I see. What I’d like to achieve is: get daily NDVI tiles by calling calcDailyNDVI in evaluatePixel, then calculate for each of these tiles their mean and median and have one value per day, instead of an array. But maybe I didn’t understand then how evaluatePixel actually works.

Maybe an easier approach would be to get the daily NDVI tiles available in a time range and then calculate the mean and median outside the eval script, i.e. :

function evaluatePixel(samples, scenes) {
    let dailyNDVI = calcDailyNDVI(samples, scenes)

    return {
        dailyNDVI: sampleDates.map(x => dailyNDVI[x]).map(y => y !== MIN_INT16 ? y * FACTOR + OFFSET : 0)
    };

But still here I get an array of 0s.

array([[[0, 0, 0, 0, 0, 0],
        [0, 0, 0, 0, 0, 0],
        [0, 0, 0, 0, 0, 0],
        ...,
        [0, 0, 0, 0, 0, 0],
        [0, 0, 0, 0, 0, 0],
        [0, 0, 0, 0, 0, 0]],

       [[0, 0, 0, 0, 0, 0],
        [0, 0, 0, 0, 0, 0],
        [0, 0, 0, 0, 0, 0],
.....

So that’s why I’m wondering if you used my code to get these first pixel values or not.

This really isn’t how Process API works. Doing it like that might work but it really isn’t intended.

The best approach is to do two requests. One for the long term mean and another one for the spatial mean and median using the Statistical API.

Using the statistical API to get your desired values is much more straight forward than what you are trying to do here. It really is much more convenient, even if it is one more request.
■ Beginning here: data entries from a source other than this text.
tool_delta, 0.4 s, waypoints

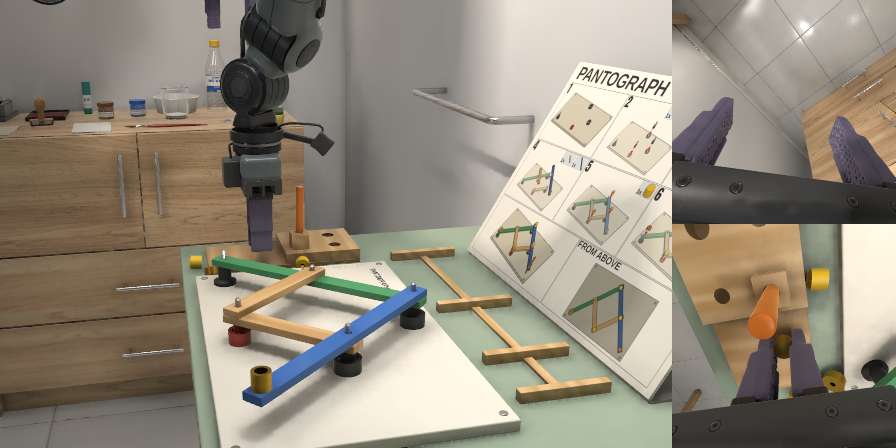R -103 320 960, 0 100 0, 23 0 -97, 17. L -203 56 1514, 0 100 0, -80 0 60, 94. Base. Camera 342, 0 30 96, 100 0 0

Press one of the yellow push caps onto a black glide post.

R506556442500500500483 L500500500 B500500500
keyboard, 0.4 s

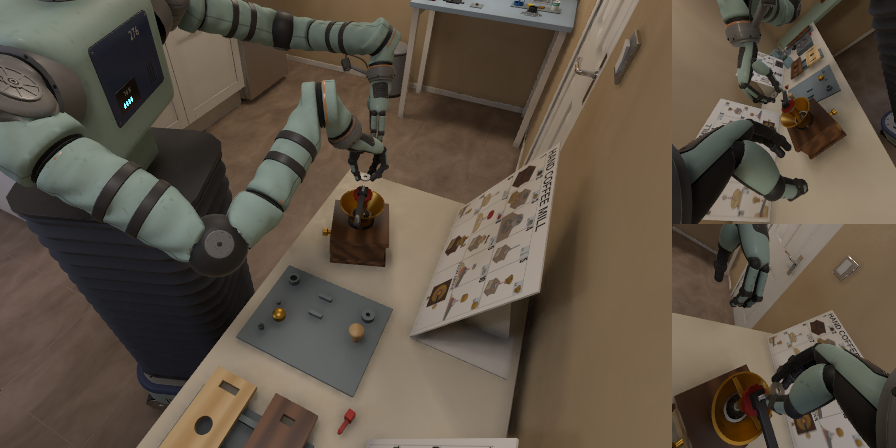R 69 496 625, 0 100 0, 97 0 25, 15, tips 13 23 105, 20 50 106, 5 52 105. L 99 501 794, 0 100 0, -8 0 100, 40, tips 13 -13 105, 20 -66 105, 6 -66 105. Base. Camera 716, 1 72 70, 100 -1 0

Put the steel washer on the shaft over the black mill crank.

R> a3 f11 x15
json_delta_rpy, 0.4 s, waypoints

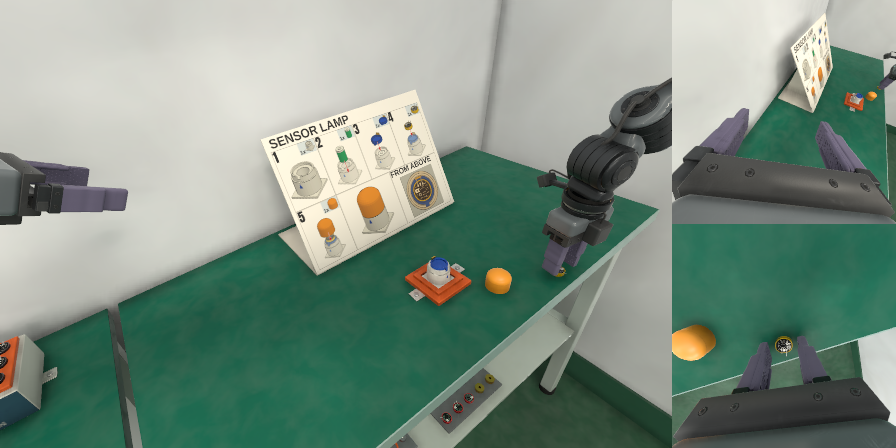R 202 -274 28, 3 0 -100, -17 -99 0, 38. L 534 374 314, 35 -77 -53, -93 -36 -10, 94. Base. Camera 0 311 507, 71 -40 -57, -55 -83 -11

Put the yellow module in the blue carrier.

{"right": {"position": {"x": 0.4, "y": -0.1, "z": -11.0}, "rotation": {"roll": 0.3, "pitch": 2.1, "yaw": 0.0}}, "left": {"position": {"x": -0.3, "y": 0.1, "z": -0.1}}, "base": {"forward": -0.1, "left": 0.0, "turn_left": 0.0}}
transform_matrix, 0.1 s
You can see some examples here: Examples of Statistical API

Edit: To get the median with a statistical API request you need to request the 50th percentile value. See here: Statistical API

Thanks for the reply. I understand your point, but given that I need to process a large load of requests, this would mean 2x the number of requests I’d have to make, i.e. one Processing + one Statistical.

So, instead I’d just like to get the daily NDVI tiles if possible (without calculating the mean and median in the evaluation script), for this I believe the Processing API would be the most convenient one. And still I cannot get this right.

Yes, that works. In that case what is tripping you up is likely that samplesDates in evaluatePixel is not defined.

But also keep in mind that doing it in this way you need to transmit a lot more data per request. The number of requests might be lower but the amount of transmitted data is much higher than with one process API call and one statistical API call.

I see, I thought I had defined it in updateOutput accordingly, it even gets printed correctly in the userdata metadata. So I guess the dates I’m passing to the dict dailyNDVI are not the same… even though they were defined in the same way i.e. using either “.date.toISOString().split(‘T’)[0]” or JSON.stringify (not in the code).

As I’m fairly a beginner to using evaluation scripts, one thing I still haven’t understood after reading the docs, is if the samples are already sorted by date. Is this the case?

Yes, samples are already sorted by date. The default is for the samples to be sorted by most recent.